American entertainers included Ultra Nate known for her LGBT anthem, “Free,” and the Weather Girls, who of course, delighted the crowd with “It’s Raining Men.” Austrian Eurovision gender-bender star Conchita Wurst was another crowd favorite.

But WorldPride was not all entertainment. It included a three-day international human rights summit that brought together more than 200 activists, politicians and leaders in the fields of education and culture. It is the first time that a Spanish-speaking country hosted WorldPride and the summit put a focus on LGBT rights in Latin American and its close continental neighbor, Africa.

A separate conference was held over the same three days at the University Autonoma de Madrid to focus on HIV in the LGBT community with panelists who discussed treatment and prevention strategies.

Organizers said they expected WorldPride would generate about 110 million euros in economic activity in Madrid during a traditionally slow time for tourism.  But the city also returned much of that money in security and cleanup costs.

Madrid brought in extra police and sealed off the streets around entertainment venues as well as the parade on Saturday. Patrol cars were set up in the roads around the Pride celebrations to prevent vehicles from being used by terrorists as has been seen most recently in Paris and London. Participants were searched before entering venues.
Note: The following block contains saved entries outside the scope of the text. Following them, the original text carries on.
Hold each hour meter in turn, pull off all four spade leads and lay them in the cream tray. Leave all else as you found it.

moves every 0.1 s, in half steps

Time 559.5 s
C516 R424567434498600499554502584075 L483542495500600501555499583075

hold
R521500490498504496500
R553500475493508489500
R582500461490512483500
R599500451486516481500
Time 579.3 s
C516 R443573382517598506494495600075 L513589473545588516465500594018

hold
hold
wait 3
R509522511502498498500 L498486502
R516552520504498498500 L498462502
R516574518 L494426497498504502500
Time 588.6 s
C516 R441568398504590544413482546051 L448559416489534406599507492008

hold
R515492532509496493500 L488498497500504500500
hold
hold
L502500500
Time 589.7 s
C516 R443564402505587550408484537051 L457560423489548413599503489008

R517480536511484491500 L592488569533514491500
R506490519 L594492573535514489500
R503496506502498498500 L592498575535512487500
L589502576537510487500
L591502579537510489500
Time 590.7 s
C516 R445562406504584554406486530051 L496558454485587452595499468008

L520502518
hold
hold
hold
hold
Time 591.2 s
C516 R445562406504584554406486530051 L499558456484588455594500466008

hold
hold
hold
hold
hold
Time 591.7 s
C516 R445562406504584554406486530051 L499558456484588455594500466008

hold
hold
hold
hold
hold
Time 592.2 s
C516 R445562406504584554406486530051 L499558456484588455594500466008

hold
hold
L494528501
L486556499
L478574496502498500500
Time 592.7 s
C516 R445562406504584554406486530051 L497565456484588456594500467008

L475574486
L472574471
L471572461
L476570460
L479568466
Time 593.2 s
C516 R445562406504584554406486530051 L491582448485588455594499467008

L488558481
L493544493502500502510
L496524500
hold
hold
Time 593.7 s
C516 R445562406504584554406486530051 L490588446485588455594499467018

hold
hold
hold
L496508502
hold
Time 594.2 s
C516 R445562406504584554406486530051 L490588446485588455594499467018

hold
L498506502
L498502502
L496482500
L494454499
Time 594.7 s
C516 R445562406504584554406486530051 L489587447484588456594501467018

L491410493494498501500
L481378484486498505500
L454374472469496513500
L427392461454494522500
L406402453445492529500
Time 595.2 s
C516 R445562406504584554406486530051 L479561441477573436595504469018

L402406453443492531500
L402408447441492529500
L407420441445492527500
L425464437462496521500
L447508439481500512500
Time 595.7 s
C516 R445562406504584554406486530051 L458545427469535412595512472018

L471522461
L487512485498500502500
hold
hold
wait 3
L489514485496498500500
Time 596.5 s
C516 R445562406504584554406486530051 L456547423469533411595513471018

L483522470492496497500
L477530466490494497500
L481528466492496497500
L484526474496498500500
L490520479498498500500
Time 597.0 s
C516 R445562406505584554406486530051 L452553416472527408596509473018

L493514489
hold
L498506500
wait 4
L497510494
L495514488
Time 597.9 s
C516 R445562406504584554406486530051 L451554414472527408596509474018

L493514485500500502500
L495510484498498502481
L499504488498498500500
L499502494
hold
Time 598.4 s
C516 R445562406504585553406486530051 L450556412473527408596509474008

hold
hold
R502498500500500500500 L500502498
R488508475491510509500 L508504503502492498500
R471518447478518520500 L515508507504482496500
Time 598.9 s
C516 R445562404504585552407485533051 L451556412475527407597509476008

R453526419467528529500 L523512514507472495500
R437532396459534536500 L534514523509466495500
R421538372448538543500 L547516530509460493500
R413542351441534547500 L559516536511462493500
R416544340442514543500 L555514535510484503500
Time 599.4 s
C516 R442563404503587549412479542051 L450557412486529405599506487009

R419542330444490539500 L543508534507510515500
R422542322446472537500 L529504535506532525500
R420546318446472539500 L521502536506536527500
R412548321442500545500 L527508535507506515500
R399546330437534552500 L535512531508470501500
Glass bottles or anything that could be used as a weapon were not permitted inside. Just two days before WorldPride began, Spanish authorities arrested three men suspected of jihadist terrorist activity.

WorldPride ended at midnight on Sunday, July 2, with a ceremony at which New York City officials who were officially passed the baton of WorldPride. The city was chosen in large part because 2019 will mark 50 years since the city’s Stonewall riots which symbolized a turning point for many in the gay rights movement.

The late Gilbert Baker was honored for creating the rainbow flag that has been universally adopted as a symbol for LGBT rights and unity.